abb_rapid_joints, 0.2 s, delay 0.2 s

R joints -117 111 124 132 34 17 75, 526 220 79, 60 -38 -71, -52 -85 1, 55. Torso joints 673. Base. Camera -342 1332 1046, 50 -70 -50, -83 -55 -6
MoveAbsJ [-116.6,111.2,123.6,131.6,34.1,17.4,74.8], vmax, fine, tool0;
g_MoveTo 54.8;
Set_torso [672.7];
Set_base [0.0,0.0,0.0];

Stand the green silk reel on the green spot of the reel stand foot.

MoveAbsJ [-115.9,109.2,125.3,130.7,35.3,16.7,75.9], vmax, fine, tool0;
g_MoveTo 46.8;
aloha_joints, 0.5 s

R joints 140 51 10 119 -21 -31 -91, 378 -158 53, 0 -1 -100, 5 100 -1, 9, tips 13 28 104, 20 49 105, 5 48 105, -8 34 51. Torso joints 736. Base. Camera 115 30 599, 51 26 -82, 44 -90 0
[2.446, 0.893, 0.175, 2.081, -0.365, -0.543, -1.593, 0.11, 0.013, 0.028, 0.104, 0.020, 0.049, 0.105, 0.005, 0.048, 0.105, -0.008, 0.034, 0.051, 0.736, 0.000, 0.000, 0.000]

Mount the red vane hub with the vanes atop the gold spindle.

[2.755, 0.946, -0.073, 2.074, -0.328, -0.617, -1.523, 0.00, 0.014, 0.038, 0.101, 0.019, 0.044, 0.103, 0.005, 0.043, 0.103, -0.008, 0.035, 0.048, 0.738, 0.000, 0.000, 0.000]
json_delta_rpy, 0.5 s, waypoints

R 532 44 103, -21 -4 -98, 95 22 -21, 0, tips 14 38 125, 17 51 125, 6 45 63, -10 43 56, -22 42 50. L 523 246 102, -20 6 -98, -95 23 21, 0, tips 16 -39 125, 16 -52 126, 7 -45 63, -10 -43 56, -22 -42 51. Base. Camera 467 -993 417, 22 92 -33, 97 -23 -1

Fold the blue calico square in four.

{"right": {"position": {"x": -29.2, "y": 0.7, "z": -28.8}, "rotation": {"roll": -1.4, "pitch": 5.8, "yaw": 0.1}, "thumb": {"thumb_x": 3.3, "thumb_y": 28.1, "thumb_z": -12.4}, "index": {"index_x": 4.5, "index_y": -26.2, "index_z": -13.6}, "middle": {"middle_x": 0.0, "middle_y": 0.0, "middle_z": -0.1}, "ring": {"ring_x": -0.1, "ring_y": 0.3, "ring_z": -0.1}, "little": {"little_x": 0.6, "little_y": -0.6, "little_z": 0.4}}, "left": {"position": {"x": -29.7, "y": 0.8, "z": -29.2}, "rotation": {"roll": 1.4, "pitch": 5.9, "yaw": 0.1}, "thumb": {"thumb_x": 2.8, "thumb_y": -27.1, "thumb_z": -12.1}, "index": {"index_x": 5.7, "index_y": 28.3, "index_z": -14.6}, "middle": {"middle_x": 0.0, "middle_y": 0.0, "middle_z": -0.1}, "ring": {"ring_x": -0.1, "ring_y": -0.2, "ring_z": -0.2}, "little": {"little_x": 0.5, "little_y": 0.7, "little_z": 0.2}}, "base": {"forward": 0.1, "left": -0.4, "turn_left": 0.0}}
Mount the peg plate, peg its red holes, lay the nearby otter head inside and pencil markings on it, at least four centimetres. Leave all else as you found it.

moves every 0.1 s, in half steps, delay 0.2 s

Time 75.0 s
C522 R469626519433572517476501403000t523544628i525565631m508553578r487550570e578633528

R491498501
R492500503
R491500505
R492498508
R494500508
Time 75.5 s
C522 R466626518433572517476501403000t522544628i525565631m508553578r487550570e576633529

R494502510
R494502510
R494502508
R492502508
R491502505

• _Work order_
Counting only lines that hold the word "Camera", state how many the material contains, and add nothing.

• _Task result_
3